Taylor and Vinauskaitė (2025) surveyed 606 learning and development practitioners across 53 countries and found a ~23% quality reduction for tasks outside the frontier, mirroring the BCG findings. The paper has accumulated 284+ citations and was published in Organization Science (INFORMS), one of the top management science journals.


Conclusion

I don't think it can be denied: the rise of LLMs increases rather than decreases the economic value of humanities skills. Prompt sensitivity research shows that linguistic precision produces performance gains of 13–76%. Hallucination research demonstrates that fluent AI text is wrong often enough—half or more of the time in some domains—to make critical reading an essential professional capability. Productivity studies consistently find that AI access without human judgment degrades rather than improves performance. Historical precedent shows that automation elevates demand for higher-order cognitive skills. "Prompt engineering" in practice isn't an engineering skill, it's an application of humanities training in rhetoric, logic, and clear writing.

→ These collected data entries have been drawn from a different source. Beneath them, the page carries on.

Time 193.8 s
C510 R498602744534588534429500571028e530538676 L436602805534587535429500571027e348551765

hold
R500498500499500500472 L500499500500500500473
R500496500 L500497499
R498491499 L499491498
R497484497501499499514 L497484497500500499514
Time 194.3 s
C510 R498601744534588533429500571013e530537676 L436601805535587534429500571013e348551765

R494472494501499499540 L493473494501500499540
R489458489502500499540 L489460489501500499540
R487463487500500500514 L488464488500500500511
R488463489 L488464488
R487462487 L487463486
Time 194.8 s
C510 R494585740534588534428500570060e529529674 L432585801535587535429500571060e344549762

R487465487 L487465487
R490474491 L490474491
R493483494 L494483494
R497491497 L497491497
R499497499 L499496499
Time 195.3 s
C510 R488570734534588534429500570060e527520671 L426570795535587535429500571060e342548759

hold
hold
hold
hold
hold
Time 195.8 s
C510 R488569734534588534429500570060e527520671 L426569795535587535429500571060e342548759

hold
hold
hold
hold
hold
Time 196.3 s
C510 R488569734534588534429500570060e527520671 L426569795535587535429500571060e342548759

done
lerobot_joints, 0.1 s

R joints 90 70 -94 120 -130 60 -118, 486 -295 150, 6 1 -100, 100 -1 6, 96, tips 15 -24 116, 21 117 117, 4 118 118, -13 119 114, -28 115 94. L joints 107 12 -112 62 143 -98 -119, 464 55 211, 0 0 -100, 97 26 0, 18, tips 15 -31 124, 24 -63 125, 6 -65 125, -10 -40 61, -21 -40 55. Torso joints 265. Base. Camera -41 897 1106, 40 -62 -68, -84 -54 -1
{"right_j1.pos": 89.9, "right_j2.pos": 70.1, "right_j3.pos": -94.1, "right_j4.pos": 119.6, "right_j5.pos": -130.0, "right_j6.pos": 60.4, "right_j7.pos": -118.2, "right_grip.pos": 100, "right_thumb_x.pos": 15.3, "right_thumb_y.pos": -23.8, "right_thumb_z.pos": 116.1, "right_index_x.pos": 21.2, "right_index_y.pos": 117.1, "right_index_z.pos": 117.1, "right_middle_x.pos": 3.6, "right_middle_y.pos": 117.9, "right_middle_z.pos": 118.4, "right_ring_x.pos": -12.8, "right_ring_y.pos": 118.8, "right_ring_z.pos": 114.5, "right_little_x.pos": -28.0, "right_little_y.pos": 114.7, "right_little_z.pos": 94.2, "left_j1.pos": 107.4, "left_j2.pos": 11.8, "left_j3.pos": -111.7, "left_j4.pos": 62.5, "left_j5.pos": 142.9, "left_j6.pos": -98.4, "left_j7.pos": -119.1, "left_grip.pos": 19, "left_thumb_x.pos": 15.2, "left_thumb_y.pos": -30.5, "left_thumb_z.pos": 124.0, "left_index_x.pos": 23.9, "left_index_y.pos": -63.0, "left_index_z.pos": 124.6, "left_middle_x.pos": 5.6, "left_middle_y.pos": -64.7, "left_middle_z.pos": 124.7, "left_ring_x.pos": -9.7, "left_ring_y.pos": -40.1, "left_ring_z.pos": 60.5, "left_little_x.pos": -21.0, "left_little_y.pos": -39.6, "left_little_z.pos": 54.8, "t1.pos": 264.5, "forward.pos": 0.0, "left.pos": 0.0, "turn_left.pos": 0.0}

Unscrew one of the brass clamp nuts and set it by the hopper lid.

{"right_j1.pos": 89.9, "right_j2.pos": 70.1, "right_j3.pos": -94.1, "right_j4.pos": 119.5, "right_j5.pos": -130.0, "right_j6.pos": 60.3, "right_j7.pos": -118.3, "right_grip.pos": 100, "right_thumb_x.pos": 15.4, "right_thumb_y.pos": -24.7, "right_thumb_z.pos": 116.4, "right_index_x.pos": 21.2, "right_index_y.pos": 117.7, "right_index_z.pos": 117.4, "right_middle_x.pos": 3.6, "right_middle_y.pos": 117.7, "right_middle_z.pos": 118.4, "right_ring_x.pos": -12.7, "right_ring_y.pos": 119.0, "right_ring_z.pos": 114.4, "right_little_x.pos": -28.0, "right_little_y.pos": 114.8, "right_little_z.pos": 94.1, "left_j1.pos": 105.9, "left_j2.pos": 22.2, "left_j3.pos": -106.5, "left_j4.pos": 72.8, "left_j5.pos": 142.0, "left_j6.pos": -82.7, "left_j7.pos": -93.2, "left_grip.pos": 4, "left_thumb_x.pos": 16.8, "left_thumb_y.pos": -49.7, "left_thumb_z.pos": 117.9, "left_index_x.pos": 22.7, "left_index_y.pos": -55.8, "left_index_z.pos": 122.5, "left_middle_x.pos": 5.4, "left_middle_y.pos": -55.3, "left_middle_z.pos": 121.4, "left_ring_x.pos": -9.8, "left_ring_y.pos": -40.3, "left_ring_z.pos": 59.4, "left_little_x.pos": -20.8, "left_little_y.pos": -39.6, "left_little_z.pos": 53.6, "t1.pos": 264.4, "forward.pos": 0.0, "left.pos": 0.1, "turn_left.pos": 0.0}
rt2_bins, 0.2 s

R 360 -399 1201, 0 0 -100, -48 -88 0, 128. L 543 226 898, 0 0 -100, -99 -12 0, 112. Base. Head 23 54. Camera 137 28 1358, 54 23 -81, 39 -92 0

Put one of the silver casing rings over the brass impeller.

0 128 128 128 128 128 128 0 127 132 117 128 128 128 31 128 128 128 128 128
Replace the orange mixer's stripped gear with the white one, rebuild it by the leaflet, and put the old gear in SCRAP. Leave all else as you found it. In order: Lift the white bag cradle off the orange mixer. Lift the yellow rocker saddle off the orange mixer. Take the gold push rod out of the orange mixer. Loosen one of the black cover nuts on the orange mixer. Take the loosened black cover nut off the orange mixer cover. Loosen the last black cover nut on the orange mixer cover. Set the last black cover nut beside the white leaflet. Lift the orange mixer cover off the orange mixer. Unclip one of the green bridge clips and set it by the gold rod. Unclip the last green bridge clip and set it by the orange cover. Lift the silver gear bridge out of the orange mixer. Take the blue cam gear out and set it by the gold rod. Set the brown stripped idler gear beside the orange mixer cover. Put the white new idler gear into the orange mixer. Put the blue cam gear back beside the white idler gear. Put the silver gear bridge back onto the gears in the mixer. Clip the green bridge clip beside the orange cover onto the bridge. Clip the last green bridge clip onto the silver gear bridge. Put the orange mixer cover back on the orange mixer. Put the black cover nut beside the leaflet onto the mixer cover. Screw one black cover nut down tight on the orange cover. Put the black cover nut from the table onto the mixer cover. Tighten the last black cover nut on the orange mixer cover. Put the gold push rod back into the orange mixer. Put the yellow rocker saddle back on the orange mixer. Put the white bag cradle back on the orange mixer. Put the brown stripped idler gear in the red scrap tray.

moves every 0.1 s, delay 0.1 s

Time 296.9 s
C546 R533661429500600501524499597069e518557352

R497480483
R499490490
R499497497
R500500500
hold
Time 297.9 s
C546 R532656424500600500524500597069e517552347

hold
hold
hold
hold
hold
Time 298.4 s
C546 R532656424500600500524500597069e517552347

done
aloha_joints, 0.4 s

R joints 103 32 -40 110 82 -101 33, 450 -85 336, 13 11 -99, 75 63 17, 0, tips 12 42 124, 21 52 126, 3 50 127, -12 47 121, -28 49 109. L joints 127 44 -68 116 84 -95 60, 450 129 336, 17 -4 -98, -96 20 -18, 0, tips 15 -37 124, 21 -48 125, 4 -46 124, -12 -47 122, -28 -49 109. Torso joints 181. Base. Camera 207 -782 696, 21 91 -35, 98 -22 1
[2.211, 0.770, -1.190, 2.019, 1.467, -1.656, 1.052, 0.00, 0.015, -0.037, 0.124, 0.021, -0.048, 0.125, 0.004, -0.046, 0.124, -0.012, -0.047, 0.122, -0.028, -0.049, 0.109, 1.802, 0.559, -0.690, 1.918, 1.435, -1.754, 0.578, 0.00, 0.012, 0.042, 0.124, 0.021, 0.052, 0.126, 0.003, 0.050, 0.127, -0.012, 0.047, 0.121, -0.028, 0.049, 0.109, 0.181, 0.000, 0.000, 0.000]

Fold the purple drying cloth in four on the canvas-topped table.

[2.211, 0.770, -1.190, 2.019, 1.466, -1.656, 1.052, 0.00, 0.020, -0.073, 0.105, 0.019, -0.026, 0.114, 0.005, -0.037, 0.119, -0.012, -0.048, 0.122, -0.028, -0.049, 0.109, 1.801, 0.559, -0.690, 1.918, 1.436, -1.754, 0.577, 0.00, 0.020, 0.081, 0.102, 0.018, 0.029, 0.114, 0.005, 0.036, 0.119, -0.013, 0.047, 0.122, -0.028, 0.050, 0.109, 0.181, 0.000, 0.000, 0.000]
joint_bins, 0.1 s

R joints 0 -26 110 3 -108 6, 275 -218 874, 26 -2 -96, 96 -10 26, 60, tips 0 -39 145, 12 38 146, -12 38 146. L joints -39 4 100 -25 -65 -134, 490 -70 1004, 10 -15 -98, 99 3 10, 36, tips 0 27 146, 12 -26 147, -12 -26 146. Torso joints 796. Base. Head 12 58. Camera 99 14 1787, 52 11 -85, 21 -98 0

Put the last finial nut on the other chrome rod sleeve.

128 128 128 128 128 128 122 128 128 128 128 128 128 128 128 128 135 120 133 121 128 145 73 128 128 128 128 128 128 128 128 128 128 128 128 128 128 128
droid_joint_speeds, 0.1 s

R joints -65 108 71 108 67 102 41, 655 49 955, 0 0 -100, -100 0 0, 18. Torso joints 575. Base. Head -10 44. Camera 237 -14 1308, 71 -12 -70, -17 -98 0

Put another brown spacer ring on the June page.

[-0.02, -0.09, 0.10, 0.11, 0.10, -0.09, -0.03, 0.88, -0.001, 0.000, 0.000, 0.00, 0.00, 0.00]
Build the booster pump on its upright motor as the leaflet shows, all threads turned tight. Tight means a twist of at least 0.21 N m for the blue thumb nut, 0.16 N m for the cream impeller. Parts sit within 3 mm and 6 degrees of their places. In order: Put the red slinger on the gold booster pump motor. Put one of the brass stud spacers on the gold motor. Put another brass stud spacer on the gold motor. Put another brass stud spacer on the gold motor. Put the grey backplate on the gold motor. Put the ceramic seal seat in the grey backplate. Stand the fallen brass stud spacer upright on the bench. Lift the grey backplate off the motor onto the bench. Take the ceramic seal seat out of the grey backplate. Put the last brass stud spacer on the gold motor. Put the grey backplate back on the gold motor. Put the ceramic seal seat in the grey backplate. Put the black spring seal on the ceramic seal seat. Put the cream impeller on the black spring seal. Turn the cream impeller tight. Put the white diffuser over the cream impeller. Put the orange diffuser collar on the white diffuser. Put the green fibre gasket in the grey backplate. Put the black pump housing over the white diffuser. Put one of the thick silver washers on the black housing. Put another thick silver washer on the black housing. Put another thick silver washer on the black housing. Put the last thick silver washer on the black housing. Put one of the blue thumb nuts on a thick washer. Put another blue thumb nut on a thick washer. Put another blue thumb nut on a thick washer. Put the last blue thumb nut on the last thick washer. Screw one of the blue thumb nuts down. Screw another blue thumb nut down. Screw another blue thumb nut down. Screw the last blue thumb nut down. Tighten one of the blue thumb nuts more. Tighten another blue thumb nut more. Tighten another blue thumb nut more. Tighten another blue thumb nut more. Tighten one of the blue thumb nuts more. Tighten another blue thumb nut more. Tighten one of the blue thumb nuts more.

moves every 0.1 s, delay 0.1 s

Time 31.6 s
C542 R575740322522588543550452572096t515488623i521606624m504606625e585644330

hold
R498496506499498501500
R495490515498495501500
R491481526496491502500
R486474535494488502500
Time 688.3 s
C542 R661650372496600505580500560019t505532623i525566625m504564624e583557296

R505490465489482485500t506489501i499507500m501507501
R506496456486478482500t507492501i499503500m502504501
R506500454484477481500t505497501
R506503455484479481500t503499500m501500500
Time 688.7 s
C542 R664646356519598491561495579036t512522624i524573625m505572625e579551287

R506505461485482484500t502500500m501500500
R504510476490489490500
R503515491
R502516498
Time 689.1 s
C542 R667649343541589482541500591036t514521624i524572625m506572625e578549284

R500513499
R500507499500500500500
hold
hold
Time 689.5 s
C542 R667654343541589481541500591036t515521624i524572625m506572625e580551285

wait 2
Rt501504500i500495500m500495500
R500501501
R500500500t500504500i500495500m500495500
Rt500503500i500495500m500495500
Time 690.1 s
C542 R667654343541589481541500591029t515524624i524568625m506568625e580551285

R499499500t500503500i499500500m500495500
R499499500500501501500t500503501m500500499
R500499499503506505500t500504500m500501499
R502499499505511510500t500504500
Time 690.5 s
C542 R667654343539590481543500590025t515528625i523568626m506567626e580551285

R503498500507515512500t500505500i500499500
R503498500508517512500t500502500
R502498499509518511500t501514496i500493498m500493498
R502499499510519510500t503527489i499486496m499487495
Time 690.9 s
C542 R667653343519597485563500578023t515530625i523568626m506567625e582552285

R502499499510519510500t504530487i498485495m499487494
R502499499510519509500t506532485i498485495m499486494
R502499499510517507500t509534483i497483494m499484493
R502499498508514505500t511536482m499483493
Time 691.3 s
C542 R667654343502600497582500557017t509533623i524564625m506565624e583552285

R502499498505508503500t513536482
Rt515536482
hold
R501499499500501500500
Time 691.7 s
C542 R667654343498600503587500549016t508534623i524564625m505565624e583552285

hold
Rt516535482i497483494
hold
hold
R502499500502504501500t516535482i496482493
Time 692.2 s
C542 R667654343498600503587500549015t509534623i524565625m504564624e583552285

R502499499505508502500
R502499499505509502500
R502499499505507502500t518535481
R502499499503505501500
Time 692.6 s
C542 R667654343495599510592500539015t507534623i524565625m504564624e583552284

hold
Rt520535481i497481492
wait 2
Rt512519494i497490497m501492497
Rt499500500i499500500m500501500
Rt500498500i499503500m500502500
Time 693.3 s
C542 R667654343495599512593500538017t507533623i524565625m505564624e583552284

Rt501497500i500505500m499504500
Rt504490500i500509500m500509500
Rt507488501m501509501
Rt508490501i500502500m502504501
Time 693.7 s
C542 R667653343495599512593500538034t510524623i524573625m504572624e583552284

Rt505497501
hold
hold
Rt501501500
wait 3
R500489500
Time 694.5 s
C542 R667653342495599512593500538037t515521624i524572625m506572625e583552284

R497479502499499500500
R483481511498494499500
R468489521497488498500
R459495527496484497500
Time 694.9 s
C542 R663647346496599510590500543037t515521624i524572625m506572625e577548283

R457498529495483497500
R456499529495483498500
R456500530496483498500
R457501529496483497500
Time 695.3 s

If you want to think of it in terms of AI jargon, the "jagged frontier" brings it all together: because AI's failure modes are unpredictable and do not correlate with perceived task difficulty, the ability to read critically, think analytically, and exercise domain-informed judgment is the binding constraint on whether AI creates value or destroys it. In a production chain where AI raises the quality of many links, the marginal value of each remaining human contribution—judgment, interpretation, ethical reasoning—rises multiplicatively. It's no surprise the economists who study automation and the computer scientists who study LLMs are converging on the same conclusion: the skills that humanities departments teach are becoming more valuable, not less.